Preaching the Gospel





This weekend, I went to my best friend house. She told me we were going to talk about Jesus to other people next day. So we went to share the love of Jesus. I am surprised, because I had all kinds of people. Some of them, with an open heart and willing to listen, others simply turned their backs on us and ignore us. However, we gave them a smile so they could see the love of Jesus. This encouraged me to continue preparing so one day I could  help many people. I learned that you can show the love of God in many ways, not just say "Jesus loves you" but show it.. You may be surprised when  you give them a sincere smile, they might believe in a living God, our God. I encourage you to always show the love of Jesus to all people. Maybe sometimes you feel like you do not want to smile, but if you do, you can make the other person smile.
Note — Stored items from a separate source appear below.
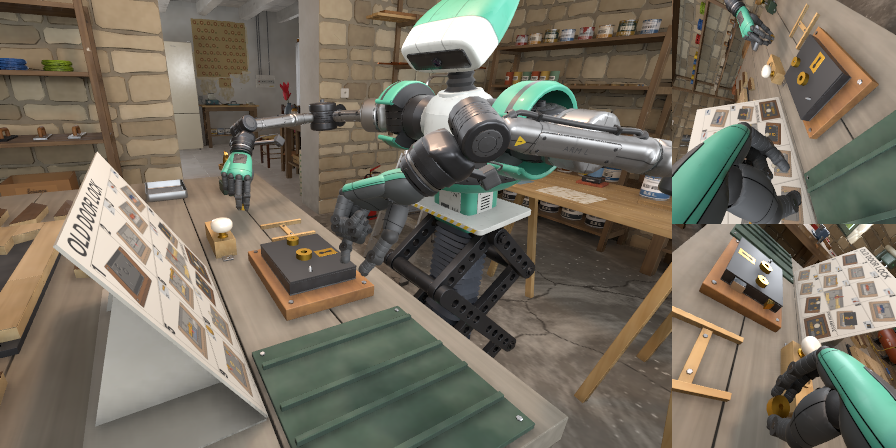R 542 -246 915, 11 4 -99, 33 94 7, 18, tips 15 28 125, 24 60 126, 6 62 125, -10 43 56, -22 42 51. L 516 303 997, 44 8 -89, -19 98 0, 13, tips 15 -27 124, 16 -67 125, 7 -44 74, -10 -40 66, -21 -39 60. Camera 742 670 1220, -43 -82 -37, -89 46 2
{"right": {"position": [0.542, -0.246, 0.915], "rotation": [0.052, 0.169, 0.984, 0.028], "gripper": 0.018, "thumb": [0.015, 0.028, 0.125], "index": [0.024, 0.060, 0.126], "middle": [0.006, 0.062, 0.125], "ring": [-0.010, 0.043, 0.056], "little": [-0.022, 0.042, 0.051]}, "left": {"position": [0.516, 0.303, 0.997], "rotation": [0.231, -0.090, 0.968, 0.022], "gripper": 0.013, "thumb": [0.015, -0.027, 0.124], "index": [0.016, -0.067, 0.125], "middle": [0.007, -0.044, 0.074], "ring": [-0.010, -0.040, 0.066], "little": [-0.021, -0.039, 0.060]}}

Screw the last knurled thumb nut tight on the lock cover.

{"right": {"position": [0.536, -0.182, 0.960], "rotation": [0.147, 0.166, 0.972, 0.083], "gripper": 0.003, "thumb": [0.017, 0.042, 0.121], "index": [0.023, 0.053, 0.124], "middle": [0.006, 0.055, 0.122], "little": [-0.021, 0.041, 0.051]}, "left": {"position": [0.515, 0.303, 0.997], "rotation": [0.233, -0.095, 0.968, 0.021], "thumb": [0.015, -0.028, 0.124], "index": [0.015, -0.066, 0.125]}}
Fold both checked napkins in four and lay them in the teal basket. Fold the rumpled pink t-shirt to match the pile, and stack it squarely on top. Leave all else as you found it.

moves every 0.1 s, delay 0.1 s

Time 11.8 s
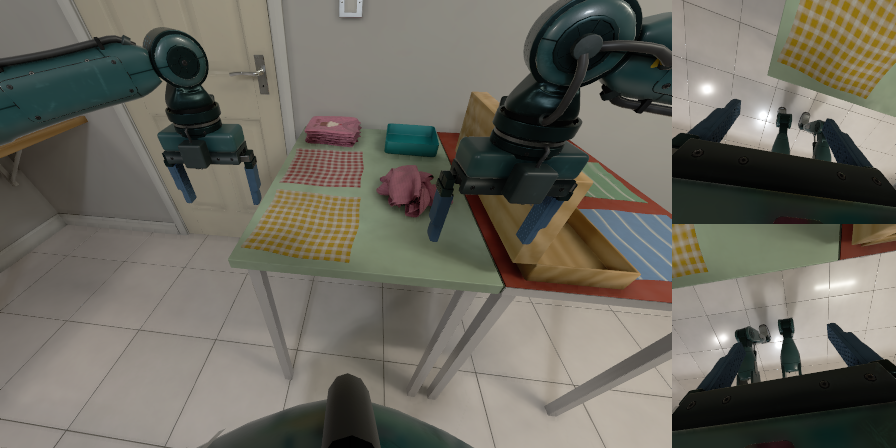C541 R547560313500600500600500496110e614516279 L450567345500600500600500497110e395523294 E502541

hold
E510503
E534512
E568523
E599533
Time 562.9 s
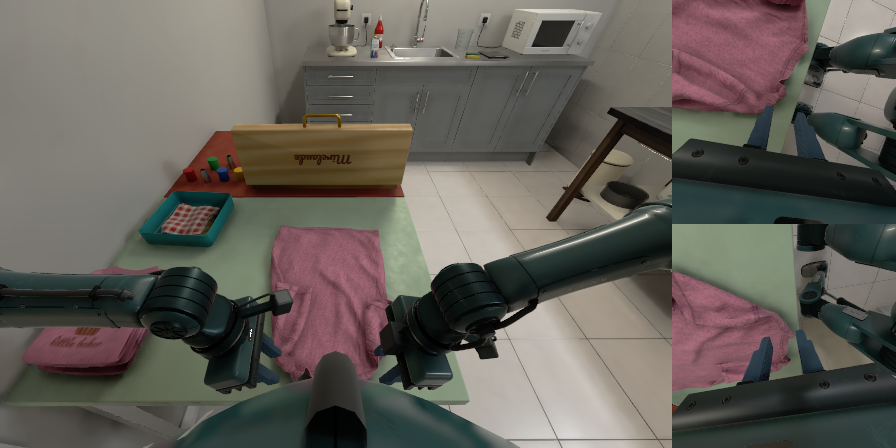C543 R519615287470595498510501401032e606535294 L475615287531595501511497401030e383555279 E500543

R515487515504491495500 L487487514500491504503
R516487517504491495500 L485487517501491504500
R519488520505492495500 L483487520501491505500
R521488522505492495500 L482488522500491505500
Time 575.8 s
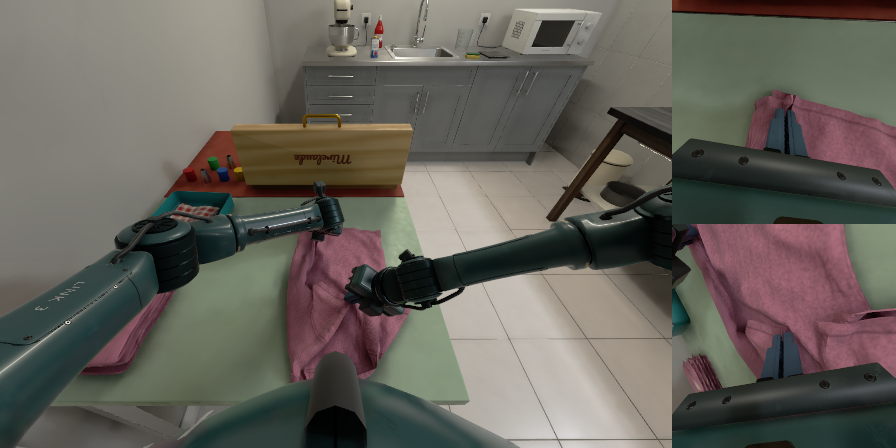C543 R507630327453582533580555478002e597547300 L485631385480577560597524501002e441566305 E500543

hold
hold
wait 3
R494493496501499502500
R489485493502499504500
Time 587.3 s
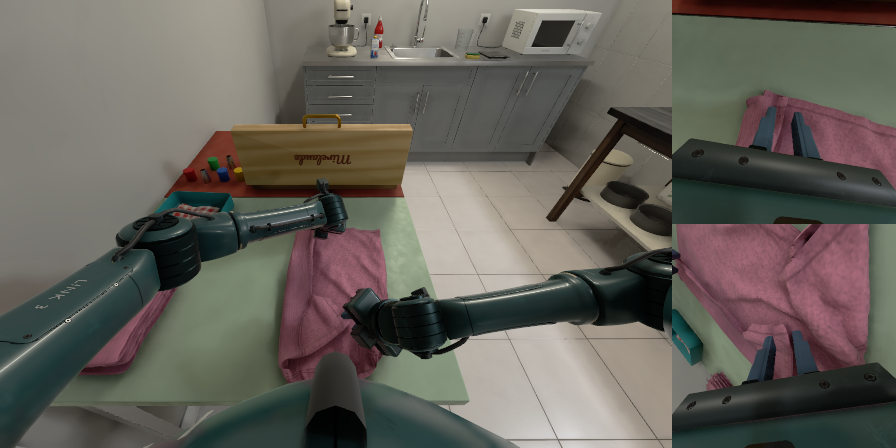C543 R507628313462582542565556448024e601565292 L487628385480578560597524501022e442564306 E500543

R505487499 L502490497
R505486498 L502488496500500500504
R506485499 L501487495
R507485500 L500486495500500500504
I am very happy to share this, I will smile no matter the situation I'm in.. God Bless you very much. and remember, *SMILE* 

martes, 6 de septiembre de 2011

My Wonderful Father

Hello, This week has been a wonderful week.. You might wonder why? The reason is that it is  incredible how a parent can influence in your life. For me it has been hard not to think about my biological father, I've never seen  him in my life. Sometimes I have crazy ideas like wanting to go and see him, ask him why he did what he did. But this week I learned something very important, I learned  about Joseph and his brothers. Everything bad that his brothers did to him, was for something wonderful. All this was within God's plans. I learned that everything bad that happened to me was for something wonderful, Today I have a father, a wonderful one,  one who loves me and I love him with all my heart. Maybe I don't know my biological father, but I have a wonderful one,  and that's better than nothing. You see? I have a wonderful father. God bless you...
 

jueves, 1 de septiembre de 2011

What Faith Can Do

Have you ever noticed what a little faith can do? If not, let me tell you that I've seen what a little faith can do. I've seen miracles in the lives of every member of my family. You might wonder why? But the truth is that each of them is a miracle. We were in the clutches of Satan, but our God rescued us and put us in a home. We were without parents, without attention, without food, without clothes, without love. But with a little faith, Jesus brought us out of where we were. He is my hero, my best friend. I thank God for the life of every member of my family. They are a miracle. I love getting up every morning and know that I have another day to enjoy them. You may not know what I'm talking about, but if you keep reading my blogs, you will know what a little faith can do. God bless you.